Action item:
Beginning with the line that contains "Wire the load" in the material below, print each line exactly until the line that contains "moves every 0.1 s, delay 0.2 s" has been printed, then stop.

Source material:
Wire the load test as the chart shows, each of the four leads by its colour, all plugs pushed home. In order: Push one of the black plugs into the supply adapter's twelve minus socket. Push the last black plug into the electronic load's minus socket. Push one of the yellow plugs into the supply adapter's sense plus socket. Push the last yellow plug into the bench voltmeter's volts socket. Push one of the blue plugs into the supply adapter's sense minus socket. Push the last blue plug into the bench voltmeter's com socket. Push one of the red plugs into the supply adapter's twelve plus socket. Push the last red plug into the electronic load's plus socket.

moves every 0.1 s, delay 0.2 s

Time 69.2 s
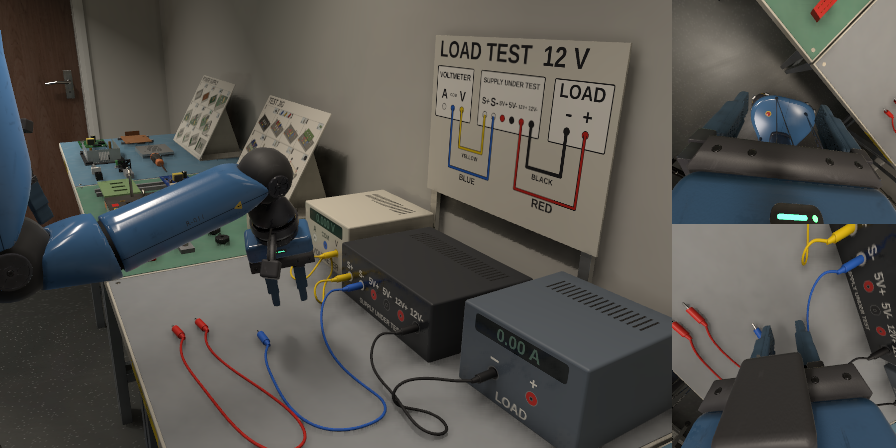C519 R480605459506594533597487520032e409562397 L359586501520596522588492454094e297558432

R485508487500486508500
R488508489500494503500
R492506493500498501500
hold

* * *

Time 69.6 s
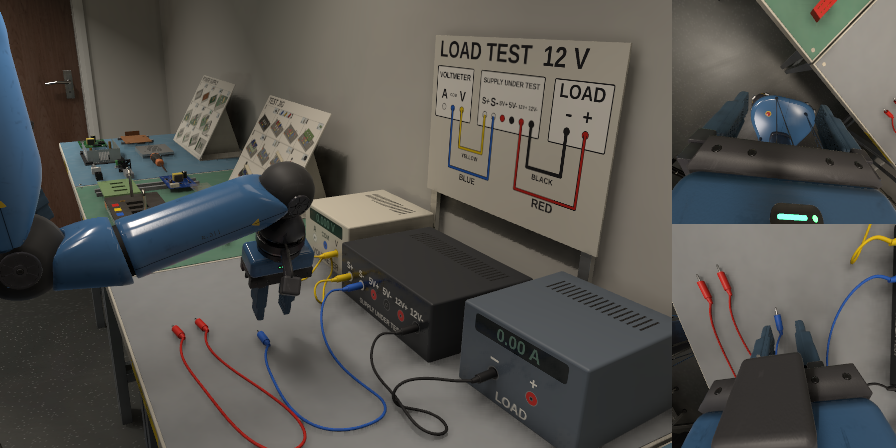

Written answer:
Wire the load test as the chart shows, each of the four leads by its colour, all plugs pushed home. In order: Push one of the black plugs into the supply adapter's twelve minus socket. Push the last black plug into the electronic load's minus socket. Push one of the yellow plugs into the supply adapter's sense plus socket. Push the last yellow plug into the bench voltmeter's volts socket. Push one of the blue plugs into the supply adapter's sense minus socket. Push the last blue plug into the bench voltmeter's com socket. Push one of the red plugs into the supply adapter's twelve plus socket. Push the last red plug into the electronic load's plus socket.

moves every 0.1 s, delay 0.2 s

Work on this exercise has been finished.